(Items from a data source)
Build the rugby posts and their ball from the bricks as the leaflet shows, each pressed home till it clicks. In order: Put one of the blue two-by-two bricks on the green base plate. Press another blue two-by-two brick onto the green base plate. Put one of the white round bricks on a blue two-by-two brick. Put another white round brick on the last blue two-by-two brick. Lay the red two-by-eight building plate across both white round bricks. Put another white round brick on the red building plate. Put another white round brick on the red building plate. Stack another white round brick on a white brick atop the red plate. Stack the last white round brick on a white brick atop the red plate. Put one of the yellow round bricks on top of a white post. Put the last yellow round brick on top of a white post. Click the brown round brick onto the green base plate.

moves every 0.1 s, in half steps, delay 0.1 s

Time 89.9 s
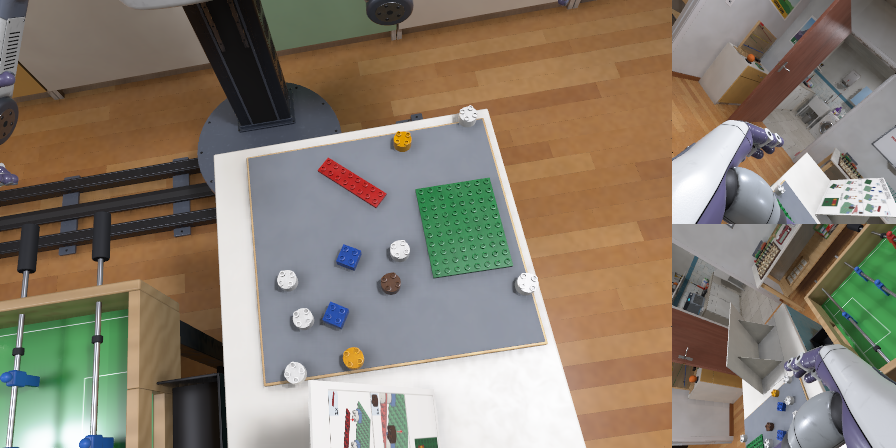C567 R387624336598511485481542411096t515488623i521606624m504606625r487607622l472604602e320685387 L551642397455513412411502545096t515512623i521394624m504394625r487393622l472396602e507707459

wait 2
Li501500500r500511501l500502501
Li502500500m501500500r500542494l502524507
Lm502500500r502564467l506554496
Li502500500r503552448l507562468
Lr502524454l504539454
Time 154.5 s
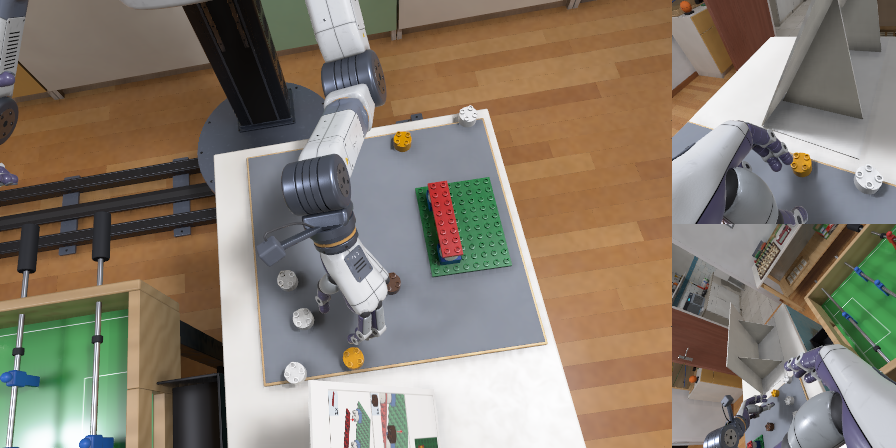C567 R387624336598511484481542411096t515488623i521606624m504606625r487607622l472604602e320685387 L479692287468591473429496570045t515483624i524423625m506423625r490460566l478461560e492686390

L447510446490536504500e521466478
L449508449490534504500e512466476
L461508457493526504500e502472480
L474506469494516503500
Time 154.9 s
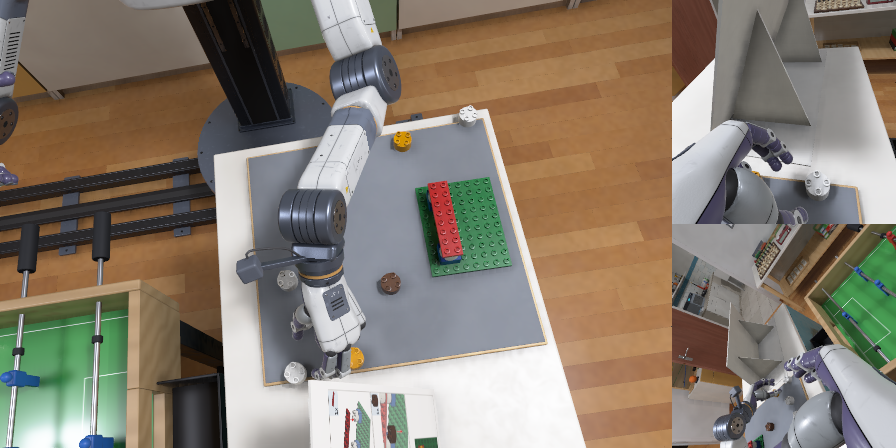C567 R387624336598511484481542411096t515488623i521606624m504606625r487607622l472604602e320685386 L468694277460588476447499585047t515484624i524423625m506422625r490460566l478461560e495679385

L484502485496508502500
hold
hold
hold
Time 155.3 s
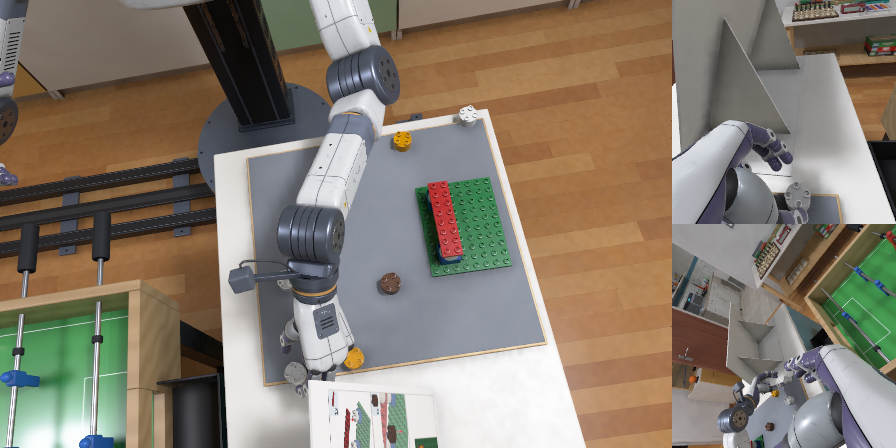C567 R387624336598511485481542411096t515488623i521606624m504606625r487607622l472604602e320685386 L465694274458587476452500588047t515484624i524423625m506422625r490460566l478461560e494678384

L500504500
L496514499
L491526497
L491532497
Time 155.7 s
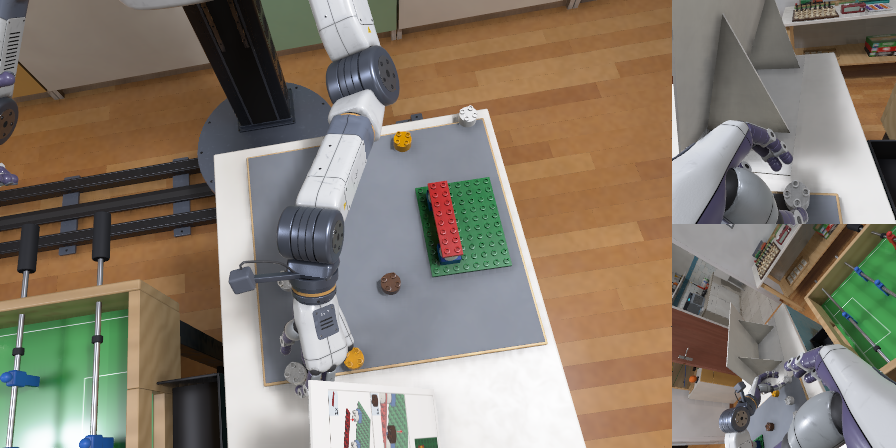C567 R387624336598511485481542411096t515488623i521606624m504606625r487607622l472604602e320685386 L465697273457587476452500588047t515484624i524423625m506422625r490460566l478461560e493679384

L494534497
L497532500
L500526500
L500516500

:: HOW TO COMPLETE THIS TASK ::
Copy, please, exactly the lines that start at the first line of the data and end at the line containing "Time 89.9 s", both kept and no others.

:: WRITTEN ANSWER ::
Build the rugby posts and their ball from the bricks as the leaflet shows, each pressed home till it clicks. In order: Put one of the blue two-by-two bricks on the green base plate. Press another blue two-by-two brick onto the green base plate. Put one of the white round bricks on a blue two-by-two brick. Put another white round brick on the last blue two-by-two brick. Lay the red two-by-eight building plate across both white round bricks. Put another white round brick on the red building plate. Put another white round brick on the red building plate. Stack another white round brick on a white brick atop the red plate. Stack the last white round brick on a white brick atop the red plate. Put one of the yellow round bricks on top of a white post. Put the last yellow round brick on top of a white post. Click the brown round brick onto the green base plate.

moves every 0.1 s, in half steps, delay 0.1 s

Time 89.9 s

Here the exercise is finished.